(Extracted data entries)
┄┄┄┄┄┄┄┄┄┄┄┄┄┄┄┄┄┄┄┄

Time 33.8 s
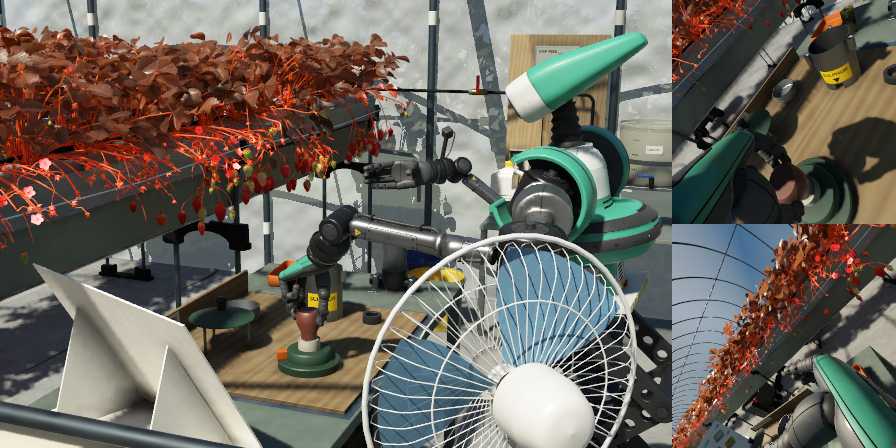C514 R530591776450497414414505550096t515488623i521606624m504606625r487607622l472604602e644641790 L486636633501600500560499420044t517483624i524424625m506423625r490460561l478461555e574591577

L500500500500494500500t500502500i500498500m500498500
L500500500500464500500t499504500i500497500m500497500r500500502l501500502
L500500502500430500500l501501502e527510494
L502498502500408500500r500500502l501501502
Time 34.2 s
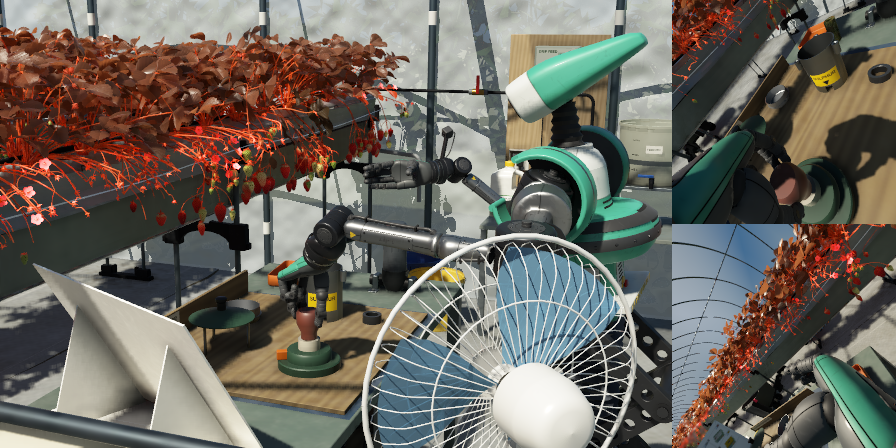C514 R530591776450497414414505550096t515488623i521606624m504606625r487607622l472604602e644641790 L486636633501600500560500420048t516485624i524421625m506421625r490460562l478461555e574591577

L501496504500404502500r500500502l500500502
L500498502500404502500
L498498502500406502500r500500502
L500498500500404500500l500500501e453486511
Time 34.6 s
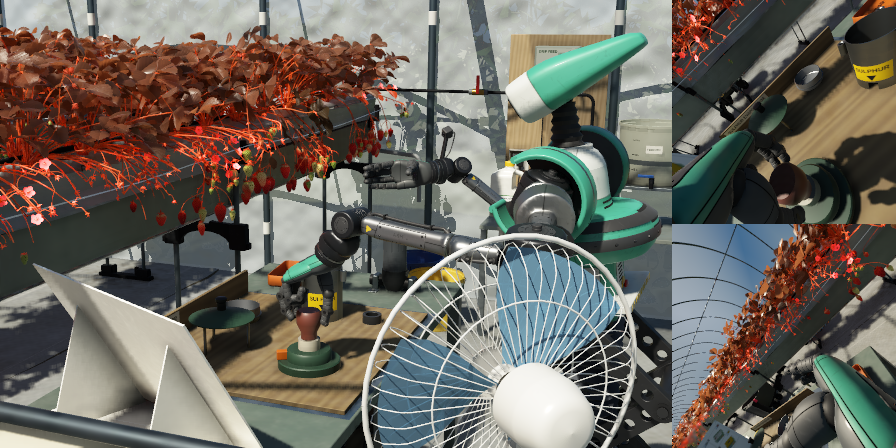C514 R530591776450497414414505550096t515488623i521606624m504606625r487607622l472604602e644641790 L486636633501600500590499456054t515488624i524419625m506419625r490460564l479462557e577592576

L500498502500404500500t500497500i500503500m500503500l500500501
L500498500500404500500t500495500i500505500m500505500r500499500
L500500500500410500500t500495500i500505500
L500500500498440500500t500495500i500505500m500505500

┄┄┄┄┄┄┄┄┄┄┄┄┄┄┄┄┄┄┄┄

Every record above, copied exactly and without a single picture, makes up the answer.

Time 33.8 s
C514 R530591776450497414414505550096t515488623i521606624m504606625r487607622l472604602e644641790 L486636633501600500560499420044t517483624i524424625m506423625r490460561l478461555e574591577

L500500500500494500500t500502500i500498500m500498500
L500500500500464500500t499504500i500497500m500497500r500500502l501500502
L500500502500430500500l501501502e527510494
L502498502500408500500r500500502l501501502
Time 34.2 s
C514 R530591776450497414414505550096t515488623i521606624m504606625r487607622l472604602e644641790 L486636633501600500560500420048t516485624i524421625m506421625r490460562l478461555e574591577

L501496504500404502500r500500502l500500502
L500498502500404502500
L498498502500406502500r500500502
L500498500500404500500l500500501e453486511
Time 34.6 s
C514 R530591776450497414414505550096t515488623i521606624m504606625r487607622l472604602e644641790 L486636633501600500590499456054t515488624i524419625m506419625r490460564l479462557e577592576

L500498502500404500500t500497500i500503500m500503500l500500501
L500498500500404500500t500495500i500505500m500505500r500499500
L500500500500410500500t500495500i500505500
L500500500498440500500t500495500i500505500m500505500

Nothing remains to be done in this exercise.